Tell Me About Your Faith Journey

by | Jul 18, 2019

“Tell me about your faith journey.”

It’s a question I often ask. Over the years of asking, I’ve been moved (and pleasantly surprised) as people happily welcome this conversation. Many folks are grateful for the chance to describe their faith journey, and believe that church is an important context in which such conversations can happen. 

In sharing their faith journey, people emphasize the vital role of the worshipping community in their spiritual growth.

“The welcome you receive from this congregation is genuine.”

“I visited here and knew this was my spiritual home.”

“I feel the Holy Spirit’s presence in worship, especially in the Eucharist.”

“I went through a hard time: the support and prayers of this congregation probably saved my life.”

“The ministry we have to the community, through our mission and outreach, shows me that Jesus can be found in every person, no matter the circumstances”

Human beings are created for relationship.
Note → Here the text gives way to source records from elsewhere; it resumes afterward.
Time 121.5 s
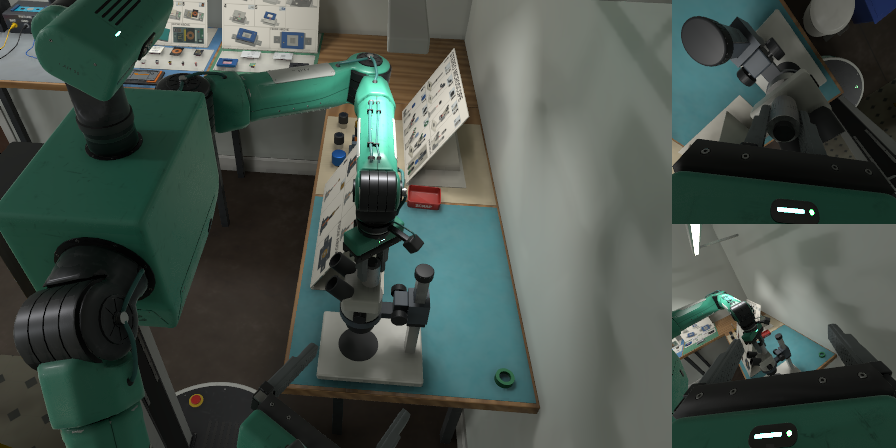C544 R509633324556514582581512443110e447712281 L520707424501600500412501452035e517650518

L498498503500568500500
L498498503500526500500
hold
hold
From the moment of our birth, bonds with loved ones sustain our life. The tapestry of our lives is threaded with curiosity, pain, joy, loss, fear, tragedy, triumph, hope. Even in our early years, before we have much vocabulary to express it, we yearn for a sense of belonging. As with other developmental horizons, our emerging religious consciousness becomes God-hunger (what several authors have called the “God-shaped hole” at the center of our being).

I am particularly grateful that the Episcopal/Anglican tradition honors both our need to belong and our yearning for God. Rather than urging people onto a solitary path of individual conversion, we weave the compelling and empowering love of Jesus Christ into the experience of belonging.
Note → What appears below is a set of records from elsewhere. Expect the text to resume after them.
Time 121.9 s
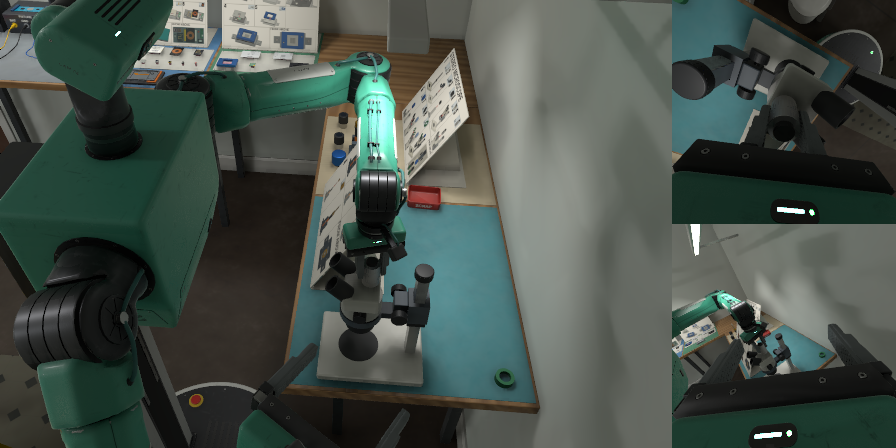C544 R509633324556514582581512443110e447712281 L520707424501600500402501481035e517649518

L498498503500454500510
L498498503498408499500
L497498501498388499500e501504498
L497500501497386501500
In the diocesan Strategic Planning process, gathered in each region, a unanimous priority came clear: to revitalize our faith communities as bearers of the Good News of Jesus Christ and to foster the experience of belonging for which we yearn. In the coming weeks, our diocesan community will review and reflect further on this priority, as we together seek to fulfill God’s preferred future for the Diocese of Washington.